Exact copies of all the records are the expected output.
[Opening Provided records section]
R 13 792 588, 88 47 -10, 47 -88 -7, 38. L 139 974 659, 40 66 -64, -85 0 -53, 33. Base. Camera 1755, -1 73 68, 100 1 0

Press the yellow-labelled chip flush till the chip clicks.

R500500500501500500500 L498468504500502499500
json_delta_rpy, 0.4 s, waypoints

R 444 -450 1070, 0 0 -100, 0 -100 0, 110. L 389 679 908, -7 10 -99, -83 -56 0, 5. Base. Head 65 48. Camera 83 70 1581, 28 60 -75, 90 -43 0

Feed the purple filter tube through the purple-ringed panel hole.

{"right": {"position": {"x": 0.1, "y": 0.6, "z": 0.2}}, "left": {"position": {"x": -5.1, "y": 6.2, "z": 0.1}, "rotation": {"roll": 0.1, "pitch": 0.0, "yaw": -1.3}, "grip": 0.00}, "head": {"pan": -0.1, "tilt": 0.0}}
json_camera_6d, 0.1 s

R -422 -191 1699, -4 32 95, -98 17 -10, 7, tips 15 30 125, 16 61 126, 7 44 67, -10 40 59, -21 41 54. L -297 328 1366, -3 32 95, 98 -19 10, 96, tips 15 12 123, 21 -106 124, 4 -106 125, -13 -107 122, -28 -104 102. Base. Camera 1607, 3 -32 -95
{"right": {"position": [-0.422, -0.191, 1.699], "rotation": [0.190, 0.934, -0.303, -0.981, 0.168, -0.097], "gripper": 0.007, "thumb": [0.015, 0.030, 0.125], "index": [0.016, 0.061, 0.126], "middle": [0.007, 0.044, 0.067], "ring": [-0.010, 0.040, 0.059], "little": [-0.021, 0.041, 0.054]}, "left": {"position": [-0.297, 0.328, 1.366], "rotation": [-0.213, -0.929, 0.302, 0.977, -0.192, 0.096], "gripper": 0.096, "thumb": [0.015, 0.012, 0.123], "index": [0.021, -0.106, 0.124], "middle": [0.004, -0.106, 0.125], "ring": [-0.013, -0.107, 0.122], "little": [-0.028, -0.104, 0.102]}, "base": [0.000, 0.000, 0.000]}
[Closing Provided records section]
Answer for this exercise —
R 13 792 588, 88 47 -10, 47 -88 -7, 38. L 139 974 659, 40 66 -64, -85 0 -53, 33. Base. Camera 1755, -1 73 68, 100 1 0

Press the yellow-labelled chip flush till the chip clicks.

R500500500501500500500 L498468504500502499500
json_delta_rpy, 0.4 s, waypoints

R 444 -450 1070, 0 0 -100, 0 -100 0, 110. L 389 679 908, -7 10 -99, -83 -56 0, 5. Base. Head 65 48. Camera 83 70 1581, 28 60 -75, 90 -43 0

Feed the purple filter tube through the purple-ringed panel hole.

{"right": {"position": {"x": 0.1, "y": 0.6, "z": 0.2}}, "left": {"position": {"x": -5.1, "y": 6.2, "z": 0.1}, "rotation": {"roll": 0.1, "pitch": 0.0, "yaw": -1.3}, "grip": 0.00}, "head": {"pan": -0.1, "tilt": 0.0}}
json_camera_6d, 0.1 s

R -422 -191 1699, -4 32 95, -98 17 -10, 7, tips 15 30 125, 16 61 126, 7 44 67, -10 40 59, -21 41 54. L -297 328 1366, -3 32 95, 98 -19 10, 96, tips 15 12 123, 21 -106 124, 4 -106 125, -13 -107 122, -28 -104 102. Base. Camera 1607, 3 -32 -95
{"right": {"position": [-0.422, -0.191, 1.699], "rotation": [0.190, 0.934, -0.303, -0.981, 0.168, -0.097], "gripper": 0.007, "thumb": [0.015, 0.030, 0.125], "index": [0.016, 0.061, 0.126], "middle": [0.007, 0.044, 0.067], "ring": [-0.010, 0.040, 0.059], "little": [-0.021, 0.041, 0.054]}, "left": {"position": [-0.297, 0.328, 1.366], "rotation": [-0.213, -0.929, 0.302, 0.977, -0.192, 0.096], "gripper": 0.096, "thumb": [0.015, 0.012, 0.123], "index": [0.021, -0.106, 0.124], "middle": [0.004, -0.106, 0.125], "ring": [-0.013, -0.107, 0.122], "little": [-0.028, -0.104, 0.102]}, "base": [0.000, 0.000, 0.000]}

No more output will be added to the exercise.